We first investigated whether bioengineered hair follicle germs, reconstituted by our previously developed organ germ method, could orthotopically erupt from a hair shaft with the proper tissue structure and skin connections in the cutaneous environment of an adult mouse (Fig. 1a). To regenerate a bioengineered pelage follicle germ, the bioengineered pelage follicle germ was reconstituted with E18 mouse embryonic back skin-derived epithelial and mesenchymal cells (Fig. 1b). The bioengineered vibrissa follicle germ was regenerated using dissociated epithelial cells (1×10[SUP]4[/SUP] cells) isolated from the adult vibrissa-derived bulge region, which expressed CD49f and CD34 antigens (Fig. 1c), and primary cultured DP cells (3×10[SUP]3[/SUP] cells; Fig. 1d).
Figure 2: Hair follicle regeneration via the intracutaneous transplantation of a bioengineered hair follicle germ.
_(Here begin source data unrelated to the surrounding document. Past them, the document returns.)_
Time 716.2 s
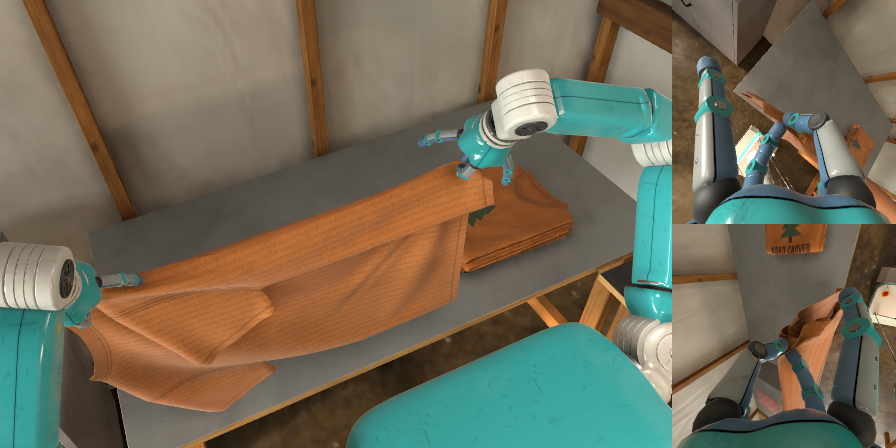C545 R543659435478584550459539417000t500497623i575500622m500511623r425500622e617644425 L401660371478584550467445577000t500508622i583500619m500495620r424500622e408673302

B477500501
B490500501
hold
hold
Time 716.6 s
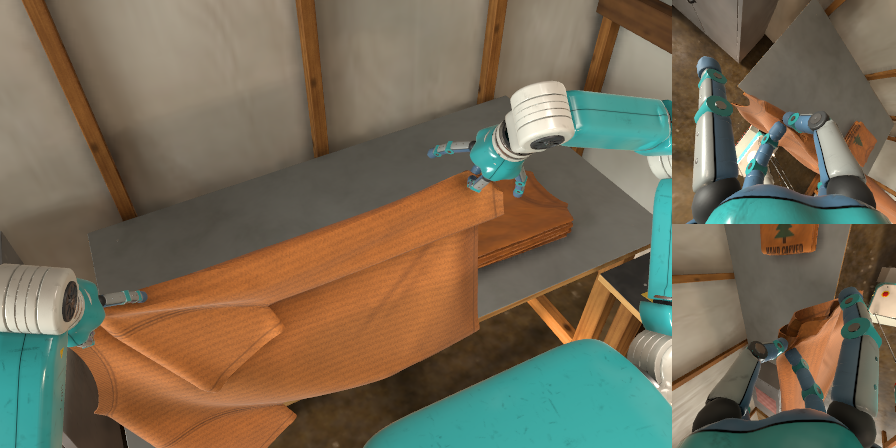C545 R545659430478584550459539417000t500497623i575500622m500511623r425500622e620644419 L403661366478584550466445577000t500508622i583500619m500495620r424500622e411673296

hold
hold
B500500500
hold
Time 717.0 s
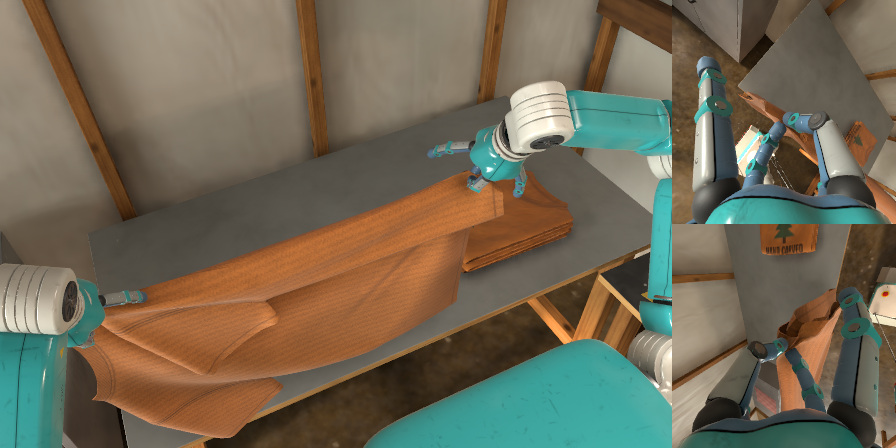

Both the bioengineered pelage follicle and the vibrissa follicle formed correct structures comprising an infundibulum and sebaceous gland in the proximal region as well as a hair matrix, hair shaft, inner root sheath, outer root sheath (ORS), DS and DP (Fig. 2a). Each natural and bioengineered vibrissa follicle contained 500-1,000 DP cells (Fig. 2a). The bioengineered vibrissa follicle germs generated not only hair follicles in the variable region but also infundibulum and sebaceous gland structures in the permanent region, and in contrast to the bioengineered pelage follicle, the follicle-derived cells did not distribute among the surrounding cutaneous tissues (Fig. 2a). DP cells in the bioengineered vibrissa follicle were also found to express alkaline phosphatase (ALP) and versican, and the thin outermost dermal layer of the hair bulb was observed to express α-smooth muscle actin (α-SMA; Fig. 2a). These results indicate that the bioengineered pelage and vibrissa follicle germs can regenerate structurally correct follicles and hair shafts following intracutaneous transplantation.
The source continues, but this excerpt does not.